Дашка улыбнулась хищно, потянулась вперёд и, не вставая на ноги — все так же на четвереньках, — поползла к Петру. Чёрные волосы метут грязный дощатый пол.
Подкралась к лежанке, села перед ним на колени. Улыбнулась. Потом протянула руку и ухватилась за стеклянную колбу лампы. Даже не поморщилась. Поставила керосинку на пол.
Пётр не сопротивлялся, и страх вроде как отпустил его. Заглянул в тёмные глаза — там черти пляшут. И губы эти! Эх, красивая — гадина!
— Ну раз хочешь, так возьми, — сказала она и схватила его за побитый сединой чуб, рванула к себе голову и впилась поцелуем в губы.
Рассудок Петра потемнел, тусклые краски потекли и смешались в густое бурое пятно.
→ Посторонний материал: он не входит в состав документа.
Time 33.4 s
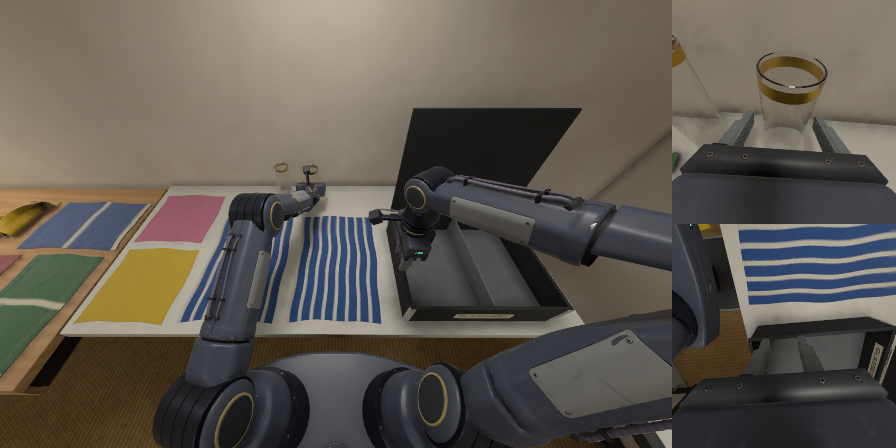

Кровь хлынула в низ живота и взбухла дикой, животной охотой. Селиванов схватил её за голые плечи (тёплые — удивленно успел отметить он) и дёрнул на себя. Дашка упала ему на грудь и утопила в своих волосах. Пахнуло тиной. Или показалось?
Будто боясь быть раскрытой, она резко отстранилась от Петра, упёрлась руками ему в грудь и, спружинившись, вскочила на него верхом. Легко так взлетела, как сухой листик, ветром подхваченный. Лампа погасла. Вместе с ней погас и рассудок у Петра…
Проснулся он поутру, когда настырный солнечный луч, нашарив дырку в недостроенном перекрытии, ударил в глаза. Селиванов подскочил, будто ужаленный, и дико заозирался по сторонам, стал лихорадочно ощупывать себя. Одежда была на месте, хотя, как ему казалось, вчера она рвалась и летела на пол. Посмотрел на старую тумбу: лампа стояла на ней, а не на полу, где Дашка её, помнится, оставила.
«Приснилось, — радостно подумал он, — точно приснилось». Он вздохнул с облегчением, опрокинулся обратно на лежанку. Провёл руками по лицу, растёр ладони и в ужасе замер: на безымянном пальце правой руки, сильно впиваясь в кожу, плотно сидело кольцо. То самое кольцо с руки погибшей много лет назад девушки.